Pour autant, nous sommes assez loin de la déconvenue à laquelle l’on aurait pu s’attendre. Car oui, Magnus Pelander et compagnie ont su un petit peu renouveler leur propos. Enfin, cela étant dit, lorsque je dis renouveler, il faut plutôt l’entendre comme un retour encore plus en arrière dans leurs pérégrinations musicales, nous renvoyant évidemment à la fin des sixties et aux débuts des seventies. Ça sent évidemment la naphtaline et le patchouli, et le port de la moustache est de circonstance, enfin, c’est comme cela que je l’imagine. Pour autant, les suédois s’ouvrent vers d’autres horizons, un peu plus folk, avec pas mal de passages aux acoustiques, et vers quelques choses de plus progressif, avec en ligne de mire Jethro Tull. L’on retrouve ainsi pas mal d’éléments, adjoints adroitement et avec une certaine retenue, qui viennent agrémenter leur musique et leur permettent d’éviter l’écueil du surplace. Il va sans dire que le morceau titre se tire la part du lion de toutes ces énumérations, avec ce long cheminement d’une dizaine de minutes, qui en fait quasiment un conte musical, emprunt d’un peu de mysticisme.

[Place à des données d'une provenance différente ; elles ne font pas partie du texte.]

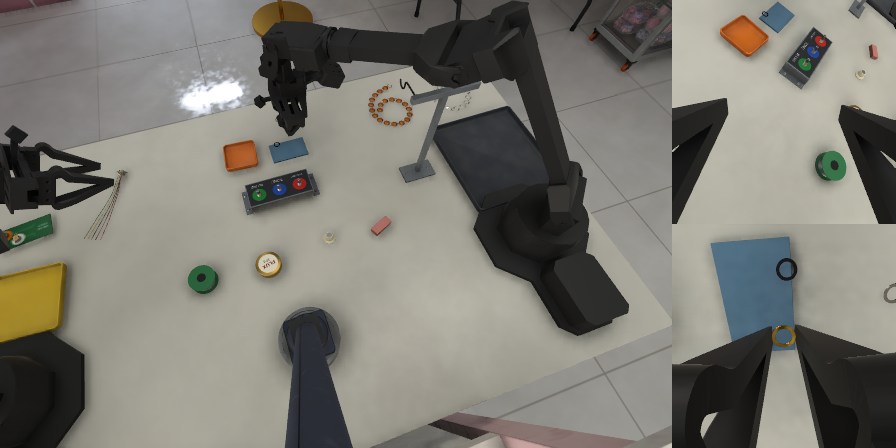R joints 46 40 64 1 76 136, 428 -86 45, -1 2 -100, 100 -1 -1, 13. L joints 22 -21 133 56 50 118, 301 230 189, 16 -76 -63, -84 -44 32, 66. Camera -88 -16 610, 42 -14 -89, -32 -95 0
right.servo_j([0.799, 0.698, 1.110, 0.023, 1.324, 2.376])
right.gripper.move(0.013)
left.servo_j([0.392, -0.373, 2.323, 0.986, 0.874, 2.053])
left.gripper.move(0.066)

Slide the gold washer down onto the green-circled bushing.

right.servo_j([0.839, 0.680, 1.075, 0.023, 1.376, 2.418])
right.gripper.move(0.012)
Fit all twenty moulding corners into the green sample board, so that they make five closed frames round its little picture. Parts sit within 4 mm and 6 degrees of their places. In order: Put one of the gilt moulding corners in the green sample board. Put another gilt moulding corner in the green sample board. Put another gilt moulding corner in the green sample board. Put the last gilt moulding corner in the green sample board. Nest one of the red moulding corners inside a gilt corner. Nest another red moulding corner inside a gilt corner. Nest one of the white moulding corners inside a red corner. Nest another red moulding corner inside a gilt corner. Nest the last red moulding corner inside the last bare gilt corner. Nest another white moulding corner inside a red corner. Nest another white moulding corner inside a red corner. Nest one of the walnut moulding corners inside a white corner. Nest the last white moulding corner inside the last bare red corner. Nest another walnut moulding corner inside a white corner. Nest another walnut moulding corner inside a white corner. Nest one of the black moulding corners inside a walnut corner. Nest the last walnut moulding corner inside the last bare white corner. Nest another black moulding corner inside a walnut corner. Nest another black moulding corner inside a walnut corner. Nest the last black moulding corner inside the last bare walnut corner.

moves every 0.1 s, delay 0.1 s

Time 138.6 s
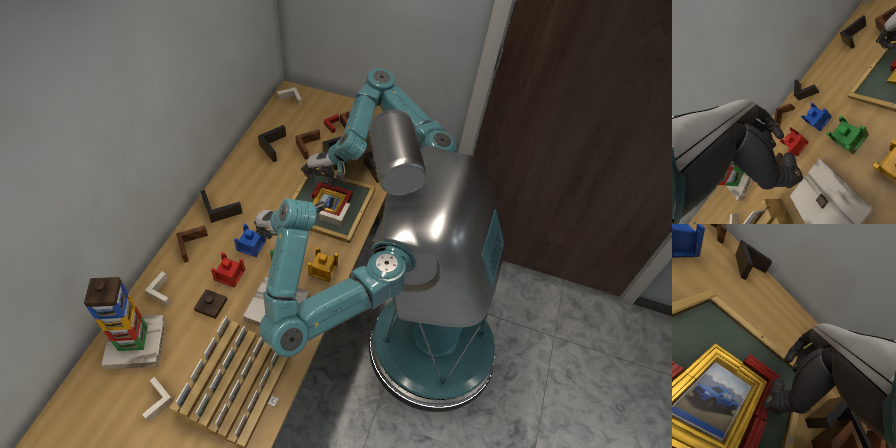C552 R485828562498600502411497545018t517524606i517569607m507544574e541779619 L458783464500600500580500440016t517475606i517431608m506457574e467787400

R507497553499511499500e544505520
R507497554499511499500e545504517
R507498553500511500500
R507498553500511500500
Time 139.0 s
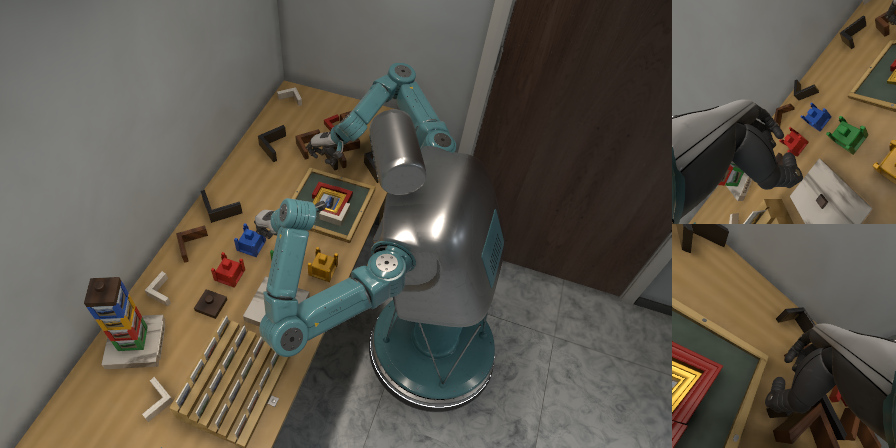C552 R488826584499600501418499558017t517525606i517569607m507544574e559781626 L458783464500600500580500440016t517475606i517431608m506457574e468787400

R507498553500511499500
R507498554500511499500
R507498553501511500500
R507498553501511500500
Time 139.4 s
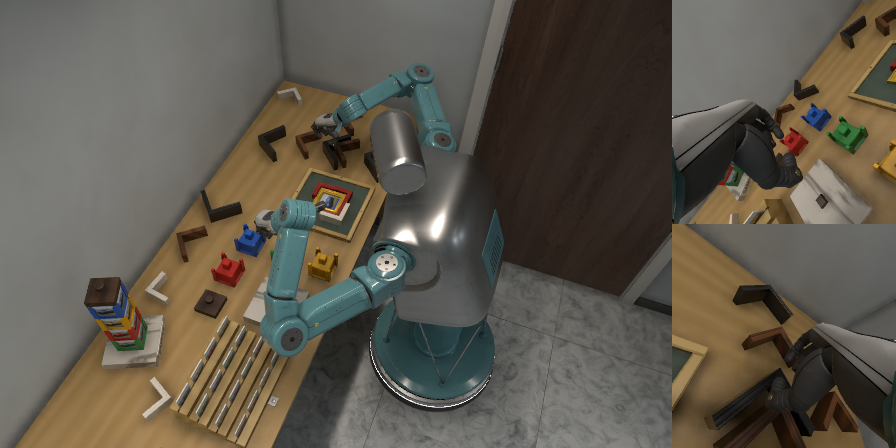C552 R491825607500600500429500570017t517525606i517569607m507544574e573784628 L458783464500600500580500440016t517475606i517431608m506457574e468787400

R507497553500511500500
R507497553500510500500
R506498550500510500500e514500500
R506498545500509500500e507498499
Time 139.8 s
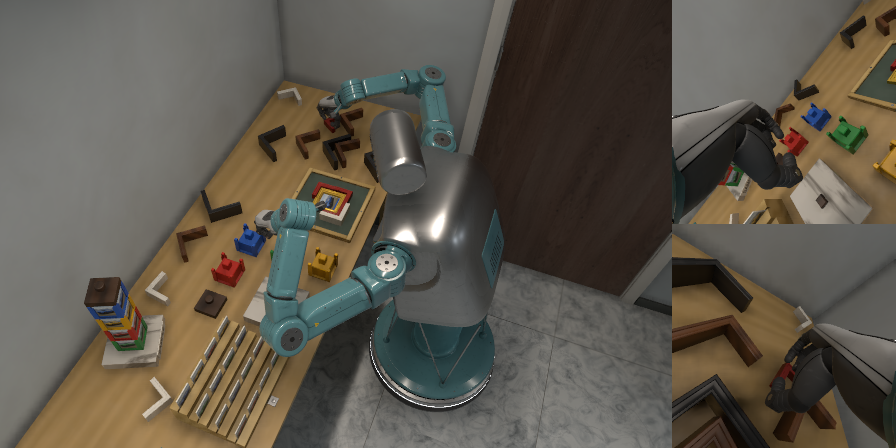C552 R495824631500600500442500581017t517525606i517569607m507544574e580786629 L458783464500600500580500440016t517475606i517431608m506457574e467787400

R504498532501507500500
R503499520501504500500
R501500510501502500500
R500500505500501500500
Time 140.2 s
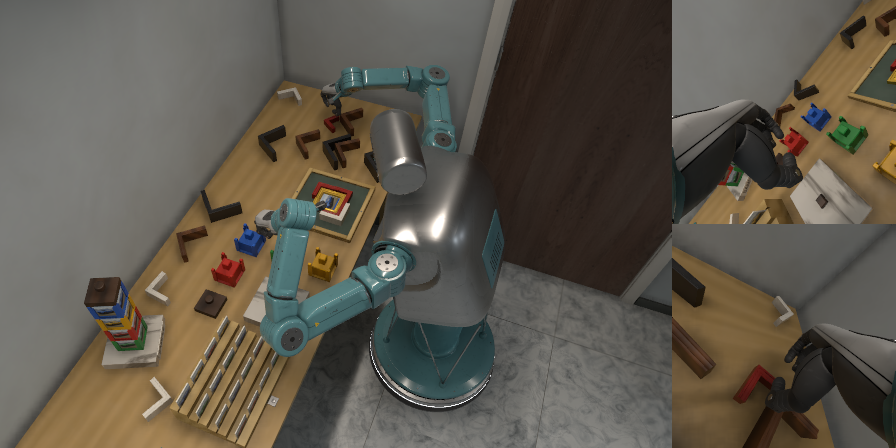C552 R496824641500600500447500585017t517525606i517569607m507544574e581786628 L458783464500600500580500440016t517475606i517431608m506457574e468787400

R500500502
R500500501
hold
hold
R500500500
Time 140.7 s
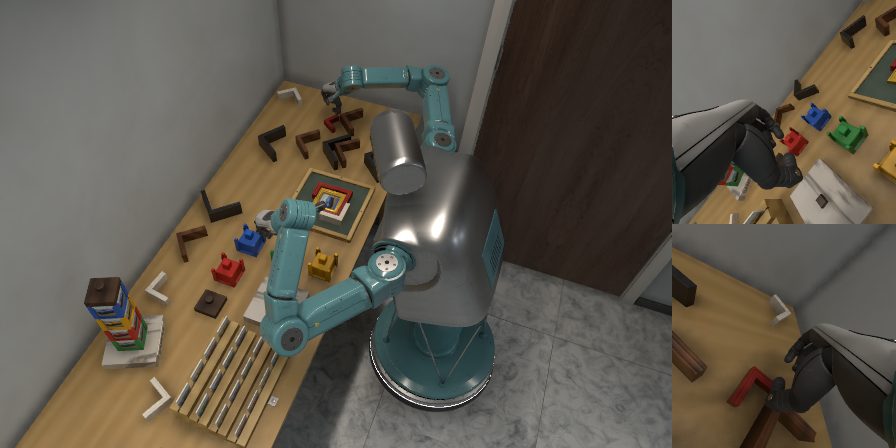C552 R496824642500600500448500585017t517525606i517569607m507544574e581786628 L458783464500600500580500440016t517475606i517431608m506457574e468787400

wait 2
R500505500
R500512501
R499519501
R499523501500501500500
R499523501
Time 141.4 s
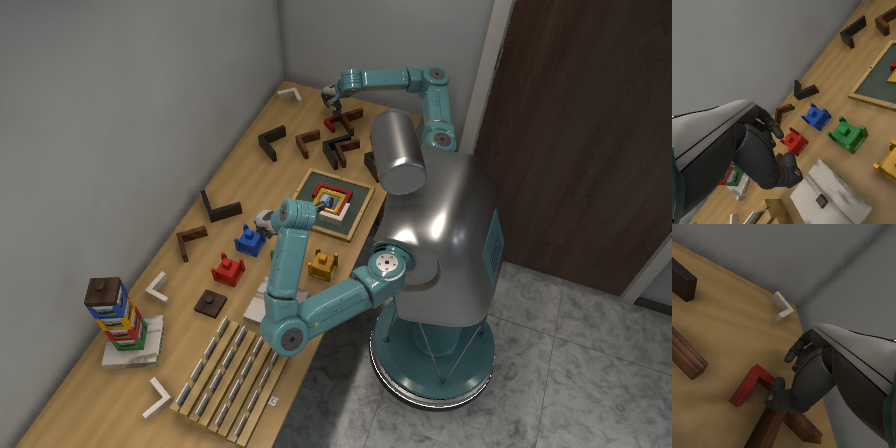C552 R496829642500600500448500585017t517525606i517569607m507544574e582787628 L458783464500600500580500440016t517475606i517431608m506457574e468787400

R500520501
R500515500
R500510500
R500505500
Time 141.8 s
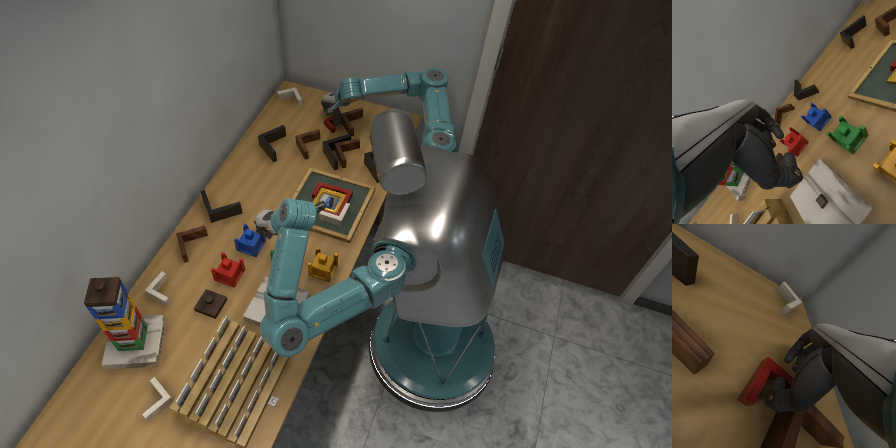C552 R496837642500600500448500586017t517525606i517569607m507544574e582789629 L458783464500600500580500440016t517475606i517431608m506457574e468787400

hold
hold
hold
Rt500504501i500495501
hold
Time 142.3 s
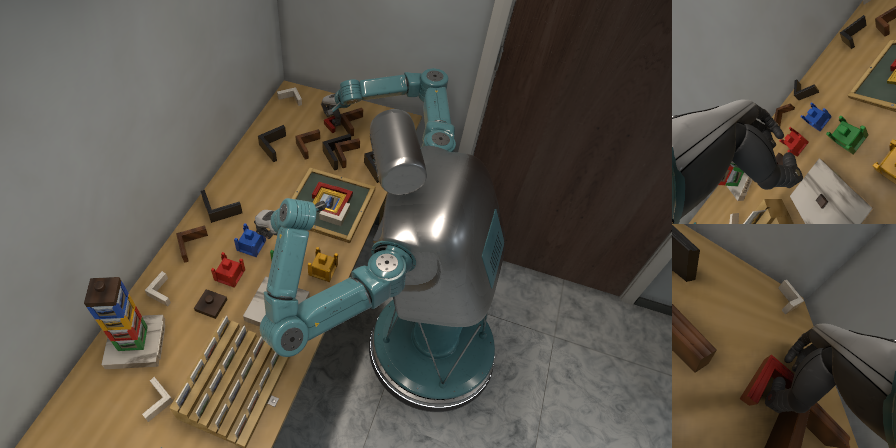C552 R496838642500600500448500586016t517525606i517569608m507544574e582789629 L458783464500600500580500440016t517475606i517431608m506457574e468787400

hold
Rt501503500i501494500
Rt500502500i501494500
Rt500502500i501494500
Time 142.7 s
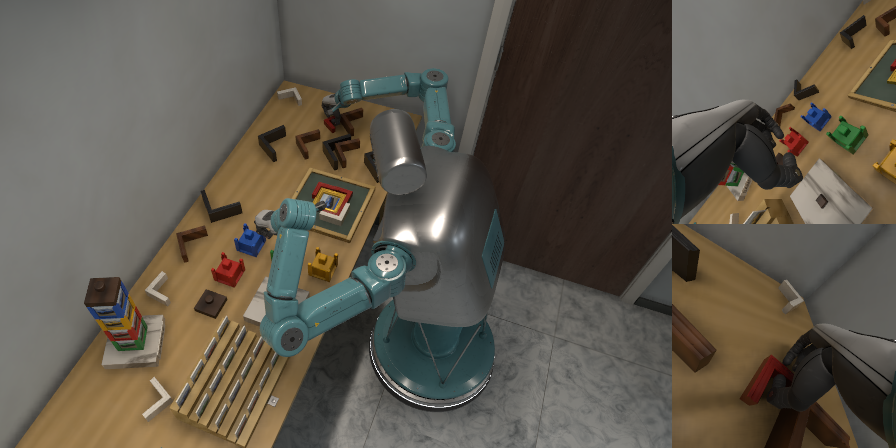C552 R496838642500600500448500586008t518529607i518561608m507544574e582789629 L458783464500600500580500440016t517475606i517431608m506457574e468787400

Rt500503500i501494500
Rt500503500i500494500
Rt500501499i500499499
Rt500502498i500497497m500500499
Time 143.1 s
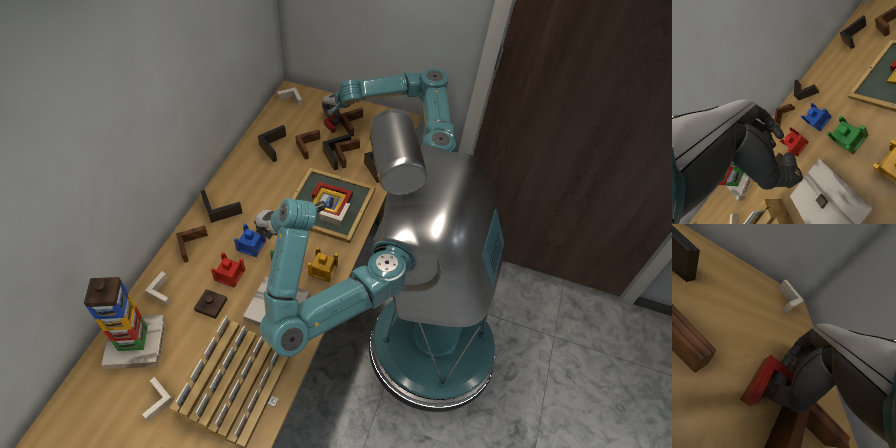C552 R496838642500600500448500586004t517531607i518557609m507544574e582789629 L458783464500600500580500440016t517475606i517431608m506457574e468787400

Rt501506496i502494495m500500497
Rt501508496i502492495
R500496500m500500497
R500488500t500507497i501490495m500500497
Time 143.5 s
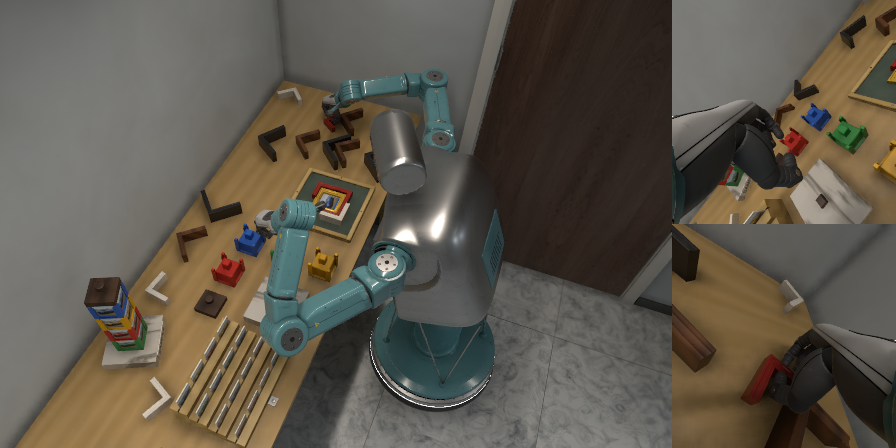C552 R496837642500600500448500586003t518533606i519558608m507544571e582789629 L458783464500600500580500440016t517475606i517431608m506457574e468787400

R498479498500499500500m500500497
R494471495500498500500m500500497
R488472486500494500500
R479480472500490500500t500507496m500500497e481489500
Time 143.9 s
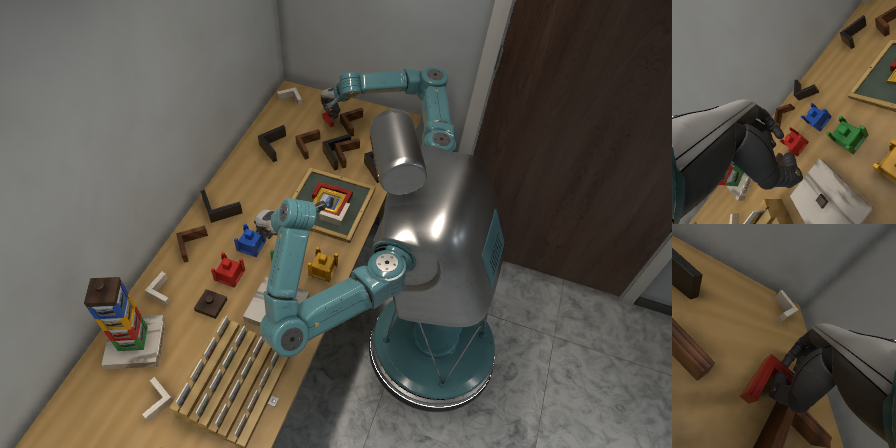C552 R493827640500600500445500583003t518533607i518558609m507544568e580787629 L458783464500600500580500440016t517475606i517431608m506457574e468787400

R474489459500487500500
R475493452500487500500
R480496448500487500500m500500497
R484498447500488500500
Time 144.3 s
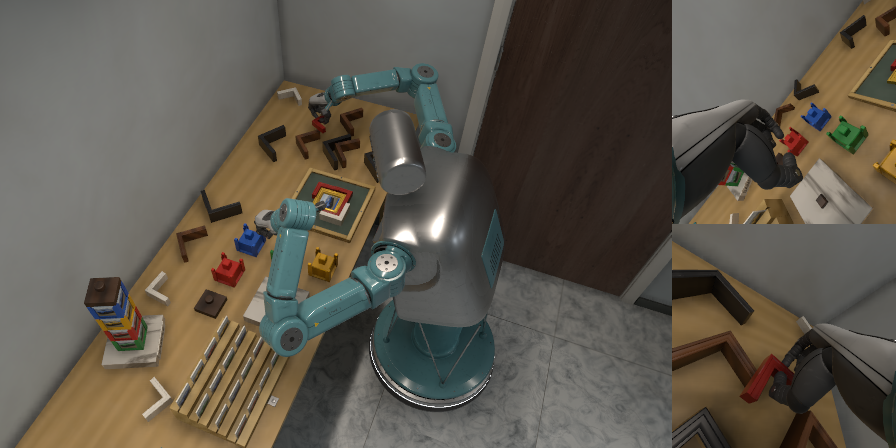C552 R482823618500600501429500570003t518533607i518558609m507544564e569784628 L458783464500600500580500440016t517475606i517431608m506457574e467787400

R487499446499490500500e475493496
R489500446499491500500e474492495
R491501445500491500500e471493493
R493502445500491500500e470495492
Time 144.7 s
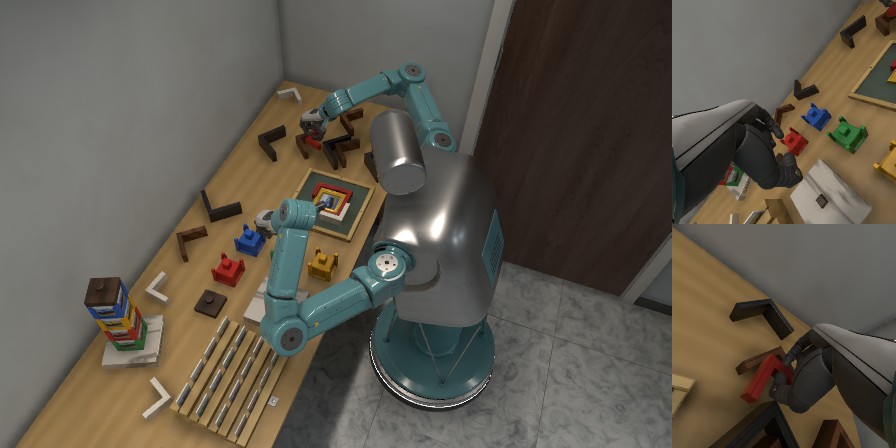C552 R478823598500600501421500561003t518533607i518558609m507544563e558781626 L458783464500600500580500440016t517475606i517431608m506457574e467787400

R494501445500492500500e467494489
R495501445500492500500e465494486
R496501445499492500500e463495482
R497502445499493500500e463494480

Pour le reste, l’on ne peut nier qu’il y a tout de même ici une qualité d’écriture assez flagrante, puisque l’on se retrouve avec des compositions particulièrement bien écrites, avec toujours ces petites idées qui les rendent assez entêtantes, le tube "If Crimson was your colour" étant sans équivoque dans cette catégorie de tube qui reste rapidement gravé dans la tête. Il y a évidemment cette aisance et ce côté primesautier dans cette musique, qui, si elle reste toute proprette et toute mignonne dans une large mesure, a tout de même plus que quelques charmes, et le timbre de Magnus Pelander n’y est pas étranger, pour ne pas nous laisser sur notre faim. Dans tous les cas, et à titre rétrospectif, ce fut plutôt une bonne idée que l’incontesté leader fasse le ménage et passe un peu à autre chose par la suite, ce qui ferait presque de The Alchemist la fin d’une très belle trilogie.